Specializations
Data Science and AI in Context
As an engineer working in data science and artificial intelligence, you will encounter societal, ethical, and domain-specific issues. The courses in this trajectory expose you to these issues and teach you how to address them when designing new solutions.
Data Management and Engineering
Data Management Systems (DMS) provide fundamental, underlying infrastructures to identify and extract value from data for organizations and society. The courses in this trajectory teach you about the foundations, applications, and engineering of next-generation data and knowledge management methods and systems.
Algorithmic Data Analysis
Algorithms play an undeniable role in data science: they enable efficient and automated data handling, analysis, and visualization. In this trajectory, you will learn how to develop algorithmic solutions for high-quality data analyses and for making optimal recommendations in a verifiable and explainable manner. A broad set of algorithmic tools is an essential part of data scientist's repertoire.

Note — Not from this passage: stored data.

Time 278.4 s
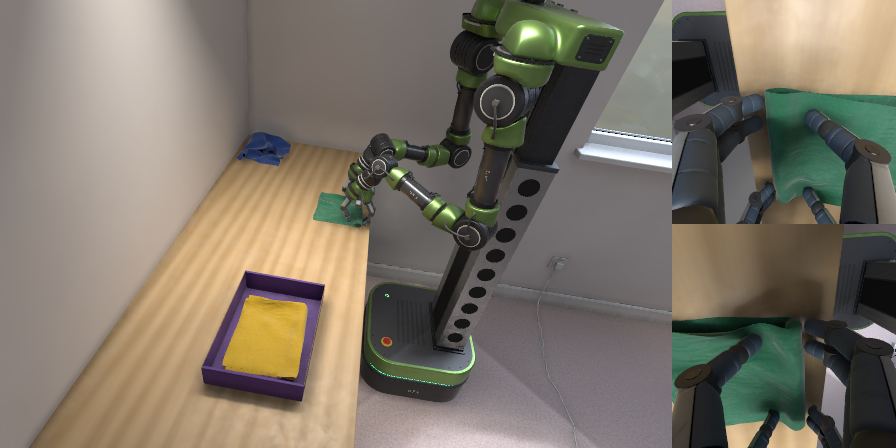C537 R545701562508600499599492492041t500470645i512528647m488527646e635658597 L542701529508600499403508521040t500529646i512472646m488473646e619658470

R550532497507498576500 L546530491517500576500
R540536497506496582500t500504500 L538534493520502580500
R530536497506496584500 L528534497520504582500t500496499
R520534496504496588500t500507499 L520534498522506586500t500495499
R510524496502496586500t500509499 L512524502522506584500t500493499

Process Mining and Visual Analytics
The actual analysis or (prediction) problem you need to solve is typically unknown at the start of a project, while the solution requires a valid and explainable integration of domain knowledge, data, and models. The courses in this trajectory equip you with the mindset, foundational knowledge, and engineering skills to achieve this with two unique specializations available only at TU/e: Visual Analytics and Process Mining.
Statistics
The statistics track provides rigorous methods and models for summarizing data of various phenomena into understandable features that have a direct impact on and enable the interpretation of real-world situations. The courses in this trajectory teach you a broad range of statistical methods to analyze and model temporal and big data sets, and how statistical methods can be used to learn from this type of data.
Data Mining and Machine Learning
Within Data Mining and Machine Learning, you study the foundations and practical approaches of knowledge extraction from vast collections of complex data. This trajectory focuses on data mining and machine learning approaches and techniques to develop extremely prevalent, end-to-end solutions for algorithmic decision making. You probably already use them multiple times a day without even knowing it!
AI and Machine Learning
This track involves the study of algorithms that improve through experience.The courses involved teach you the main techniques and approaches in modern AI,with an important focus on solutions that are not only accurate but, most of all, efficient, reliable, interpretative, robust, and trustworthy.